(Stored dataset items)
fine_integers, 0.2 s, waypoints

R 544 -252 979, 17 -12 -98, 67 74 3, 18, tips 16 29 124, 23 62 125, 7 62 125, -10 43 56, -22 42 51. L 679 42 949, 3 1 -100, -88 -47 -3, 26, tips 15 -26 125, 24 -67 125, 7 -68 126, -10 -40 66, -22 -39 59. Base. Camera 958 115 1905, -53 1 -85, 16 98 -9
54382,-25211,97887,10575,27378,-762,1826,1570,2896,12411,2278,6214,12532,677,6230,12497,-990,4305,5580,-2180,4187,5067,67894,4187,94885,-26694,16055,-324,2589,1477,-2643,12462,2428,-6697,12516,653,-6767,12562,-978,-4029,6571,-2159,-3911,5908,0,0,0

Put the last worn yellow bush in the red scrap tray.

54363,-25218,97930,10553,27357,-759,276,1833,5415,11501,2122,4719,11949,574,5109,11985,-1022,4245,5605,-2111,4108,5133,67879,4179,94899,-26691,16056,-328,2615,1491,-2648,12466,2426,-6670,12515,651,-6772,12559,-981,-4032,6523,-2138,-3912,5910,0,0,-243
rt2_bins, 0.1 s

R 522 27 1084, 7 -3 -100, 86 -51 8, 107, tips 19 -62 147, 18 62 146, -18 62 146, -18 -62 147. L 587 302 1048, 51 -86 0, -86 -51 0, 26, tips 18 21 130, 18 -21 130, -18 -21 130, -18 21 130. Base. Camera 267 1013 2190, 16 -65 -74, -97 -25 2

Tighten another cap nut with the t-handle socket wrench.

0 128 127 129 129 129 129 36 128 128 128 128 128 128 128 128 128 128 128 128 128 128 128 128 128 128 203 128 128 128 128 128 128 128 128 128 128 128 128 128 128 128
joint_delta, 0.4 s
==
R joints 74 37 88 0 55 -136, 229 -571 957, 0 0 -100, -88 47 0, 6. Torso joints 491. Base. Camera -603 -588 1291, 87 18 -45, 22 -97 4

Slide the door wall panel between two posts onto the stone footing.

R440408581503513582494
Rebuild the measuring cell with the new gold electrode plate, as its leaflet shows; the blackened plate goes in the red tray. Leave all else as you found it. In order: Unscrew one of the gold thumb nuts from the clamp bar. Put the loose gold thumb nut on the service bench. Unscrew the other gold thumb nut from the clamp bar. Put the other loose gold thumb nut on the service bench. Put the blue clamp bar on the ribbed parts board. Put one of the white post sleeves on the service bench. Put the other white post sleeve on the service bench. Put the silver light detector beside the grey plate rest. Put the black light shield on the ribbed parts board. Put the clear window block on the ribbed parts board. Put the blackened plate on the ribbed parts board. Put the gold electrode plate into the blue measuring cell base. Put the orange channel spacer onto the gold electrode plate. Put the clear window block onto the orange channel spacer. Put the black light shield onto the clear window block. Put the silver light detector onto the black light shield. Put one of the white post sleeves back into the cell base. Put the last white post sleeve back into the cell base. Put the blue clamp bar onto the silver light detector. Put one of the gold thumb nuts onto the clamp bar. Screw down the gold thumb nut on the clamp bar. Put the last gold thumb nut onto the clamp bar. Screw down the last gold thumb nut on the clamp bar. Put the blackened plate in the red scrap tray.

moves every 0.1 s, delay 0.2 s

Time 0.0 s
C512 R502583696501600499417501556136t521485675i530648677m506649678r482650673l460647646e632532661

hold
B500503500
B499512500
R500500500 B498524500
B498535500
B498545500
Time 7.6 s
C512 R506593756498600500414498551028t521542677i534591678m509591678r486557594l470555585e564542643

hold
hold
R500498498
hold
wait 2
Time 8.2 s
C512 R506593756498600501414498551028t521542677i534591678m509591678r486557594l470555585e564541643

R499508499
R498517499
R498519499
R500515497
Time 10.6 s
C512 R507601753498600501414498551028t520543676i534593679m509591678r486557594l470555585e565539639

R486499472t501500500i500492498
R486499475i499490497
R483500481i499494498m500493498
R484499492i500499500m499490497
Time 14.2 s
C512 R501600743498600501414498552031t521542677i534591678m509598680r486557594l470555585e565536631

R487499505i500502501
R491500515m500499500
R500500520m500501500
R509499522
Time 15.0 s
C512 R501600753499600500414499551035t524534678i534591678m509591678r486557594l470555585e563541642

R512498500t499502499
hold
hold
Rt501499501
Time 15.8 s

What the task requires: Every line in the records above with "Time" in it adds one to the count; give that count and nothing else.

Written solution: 7